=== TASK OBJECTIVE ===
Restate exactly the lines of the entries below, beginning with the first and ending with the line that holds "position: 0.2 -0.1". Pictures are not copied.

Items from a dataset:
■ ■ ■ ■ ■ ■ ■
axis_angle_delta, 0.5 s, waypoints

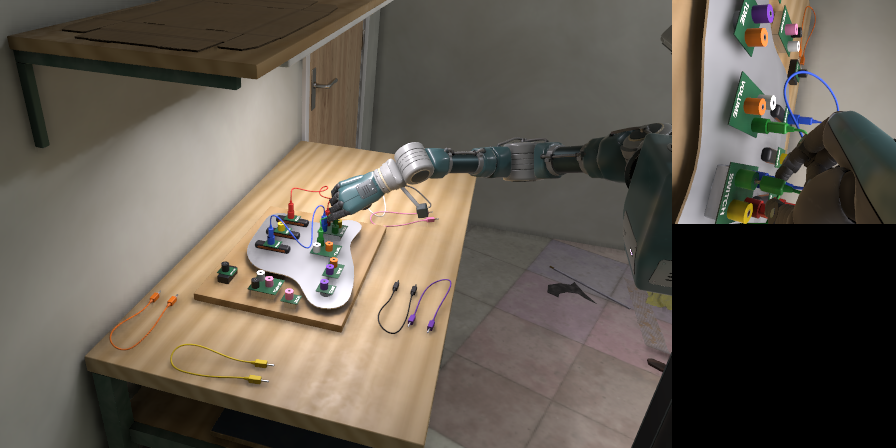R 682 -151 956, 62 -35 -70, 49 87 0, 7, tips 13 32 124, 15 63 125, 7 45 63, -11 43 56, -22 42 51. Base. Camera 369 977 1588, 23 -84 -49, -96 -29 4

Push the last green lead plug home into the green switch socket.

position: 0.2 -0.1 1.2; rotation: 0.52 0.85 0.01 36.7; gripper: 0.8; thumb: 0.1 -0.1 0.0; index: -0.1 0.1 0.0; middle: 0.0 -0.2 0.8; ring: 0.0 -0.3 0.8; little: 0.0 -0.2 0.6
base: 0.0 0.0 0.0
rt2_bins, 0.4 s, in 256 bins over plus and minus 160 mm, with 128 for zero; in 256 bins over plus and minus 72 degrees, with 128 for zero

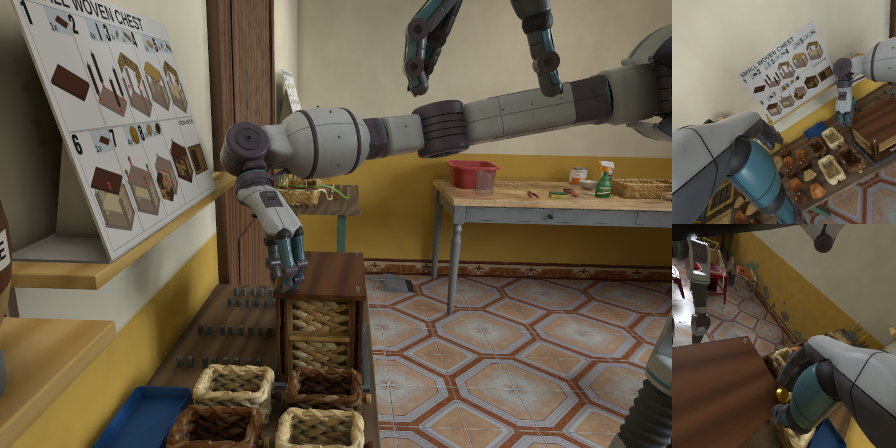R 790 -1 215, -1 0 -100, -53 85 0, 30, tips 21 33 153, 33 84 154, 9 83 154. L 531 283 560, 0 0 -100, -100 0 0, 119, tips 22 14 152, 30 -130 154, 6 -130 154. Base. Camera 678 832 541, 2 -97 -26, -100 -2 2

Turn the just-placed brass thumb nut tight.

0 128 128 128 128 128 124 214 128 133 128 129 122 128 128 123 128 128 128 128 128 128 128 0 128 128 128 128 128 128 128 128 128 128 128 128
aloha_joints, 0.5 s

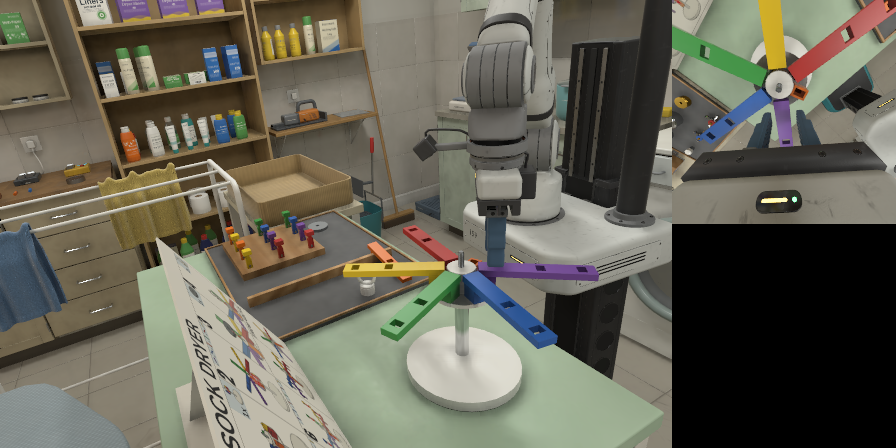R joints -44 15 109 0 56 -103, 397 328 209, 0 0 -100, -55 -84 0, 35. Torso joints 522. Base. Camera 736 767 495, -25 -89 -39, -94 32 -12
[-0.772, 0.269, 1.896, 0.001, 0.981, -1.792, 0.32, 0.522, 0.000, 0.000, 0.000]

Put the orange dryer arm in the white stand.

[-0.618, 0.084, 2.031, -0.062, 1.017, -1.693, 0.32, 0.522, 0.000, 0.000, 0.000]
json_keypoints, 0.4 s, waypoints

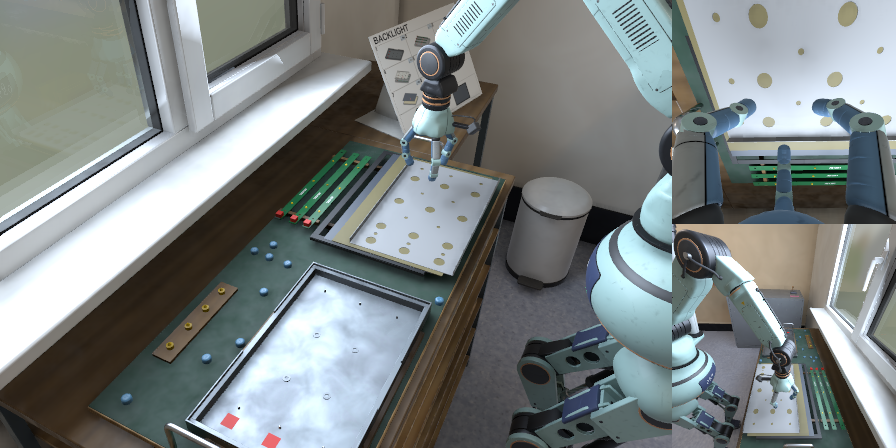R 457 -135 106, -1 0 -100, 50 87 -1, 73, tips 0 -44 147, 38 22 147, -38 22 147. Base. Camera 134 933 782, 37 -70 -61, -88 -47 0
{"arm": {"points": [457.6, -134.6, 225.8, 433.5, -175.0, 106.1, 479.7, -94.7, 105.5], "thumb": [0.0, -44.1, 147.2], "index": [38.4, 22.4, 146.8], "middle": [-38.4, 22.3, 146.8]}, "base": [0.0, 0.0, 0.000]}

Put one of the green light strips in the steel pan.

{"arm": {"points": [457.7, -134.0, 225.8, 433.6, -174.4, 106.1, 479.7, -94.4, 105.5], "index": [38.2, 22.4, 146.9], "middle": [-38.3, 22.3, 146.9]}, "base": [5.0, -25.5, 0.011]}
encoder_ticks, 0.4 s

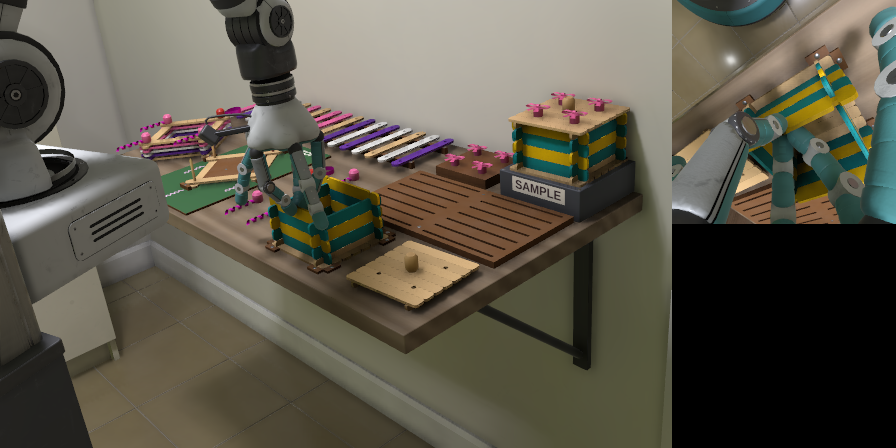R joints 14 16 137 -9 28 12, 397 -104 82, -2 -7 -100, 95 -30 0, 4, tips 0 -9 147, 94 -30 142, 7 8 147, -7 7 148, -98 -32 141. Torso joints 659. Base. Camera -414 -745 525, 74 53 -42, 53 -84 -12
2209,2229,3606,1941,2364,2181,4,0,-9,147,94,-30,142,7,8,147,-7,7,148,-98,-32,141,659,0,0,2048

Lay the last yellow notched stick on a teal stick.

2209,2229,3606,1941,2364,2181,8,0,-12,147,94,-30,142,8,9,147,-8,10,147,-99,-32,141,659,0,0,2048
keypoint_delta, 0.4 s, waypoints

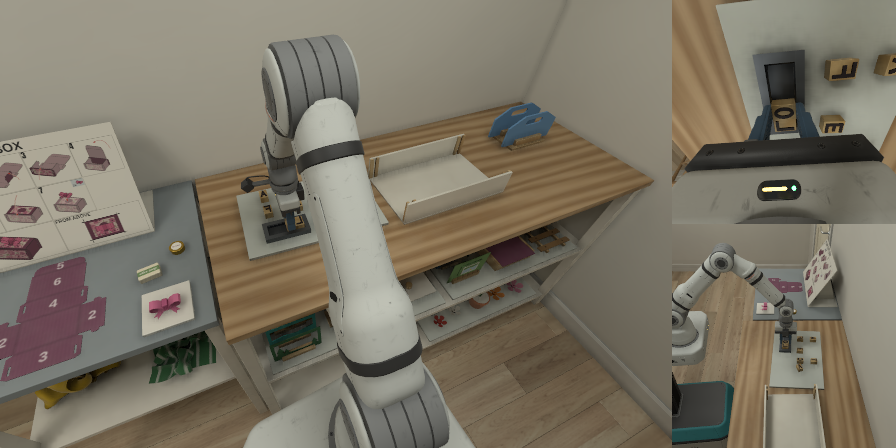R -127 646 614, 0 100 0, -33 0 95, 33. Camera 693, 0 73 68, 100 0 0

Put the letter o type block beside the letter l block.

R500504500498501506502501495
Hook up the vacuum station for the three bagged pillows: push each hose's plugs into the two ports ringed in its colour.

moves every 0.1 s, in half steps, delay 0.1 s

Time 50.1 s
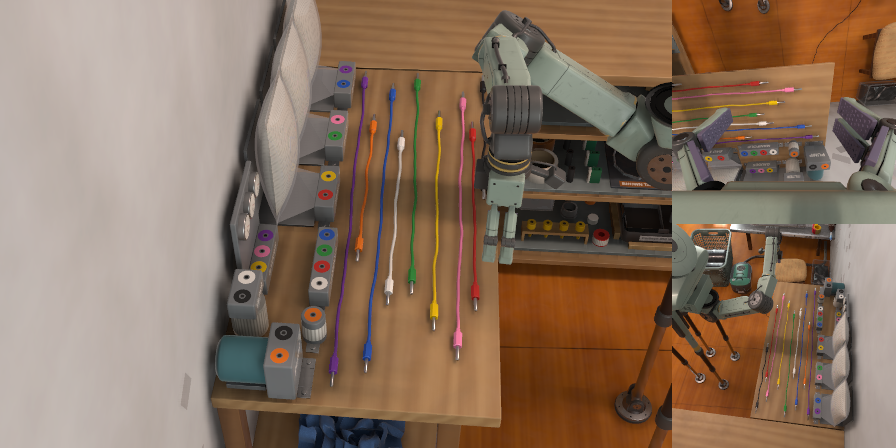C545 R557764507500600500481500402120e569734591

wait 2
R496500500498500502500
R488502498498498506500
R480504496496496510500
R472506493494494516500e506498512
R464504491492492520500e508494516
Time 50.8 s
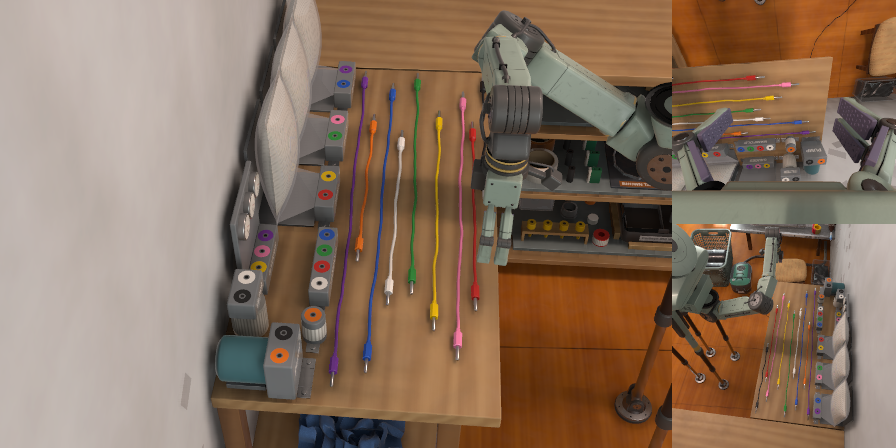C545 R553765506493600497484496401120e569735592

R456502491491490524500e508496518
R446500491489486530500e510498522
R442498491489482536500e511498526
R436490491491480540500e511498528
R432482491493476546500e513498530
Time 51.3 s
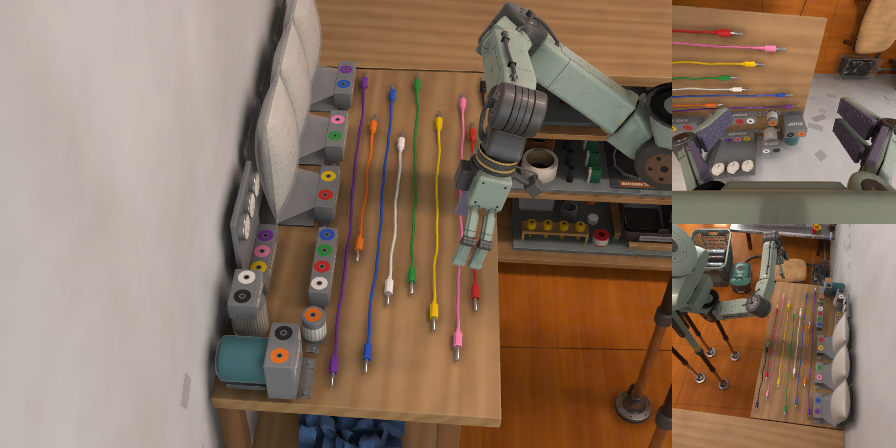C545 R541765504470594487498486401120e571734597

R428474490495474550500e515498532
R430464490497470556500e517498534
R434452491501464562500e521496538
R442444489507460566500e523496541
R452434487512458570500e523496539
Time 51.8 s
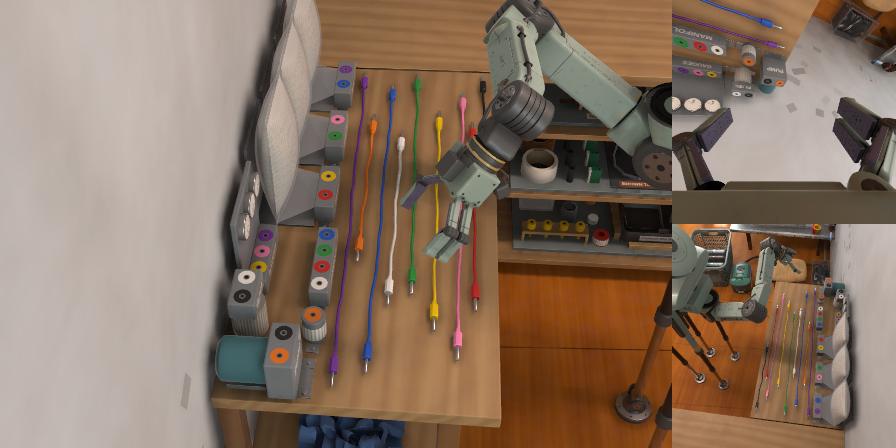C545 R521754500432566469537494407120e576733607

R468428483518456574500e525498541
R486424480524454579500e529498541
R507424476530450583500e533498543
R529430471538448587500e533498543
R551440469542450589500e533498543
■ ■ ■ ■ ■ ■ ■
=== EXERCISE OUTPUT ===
axis_angle_delta, 0.5 s, waypoints

R 682 -151 956, 62 -35 -70, 49 87 0, 7, tips 13 32 124, 15 63 125, 7 45 63, -11 43 56, -22 42 51. Base. Camera 369 977 1588, 23 -84 -49, -96 -29 4

Push the last green lead plug home into the green switch socket.

position: 0.2 -0.1 1.2; rotation: 0.52 0.85 0.01 36.7; gripper: 0.8; thumb: 0.1 -0.1 0.0; index: -0.1 0.1 0.0; middle: 0.0 -0.2 0.8; ring: 0.0 -0.3 0.8; little: 0.0 -0.2 0.6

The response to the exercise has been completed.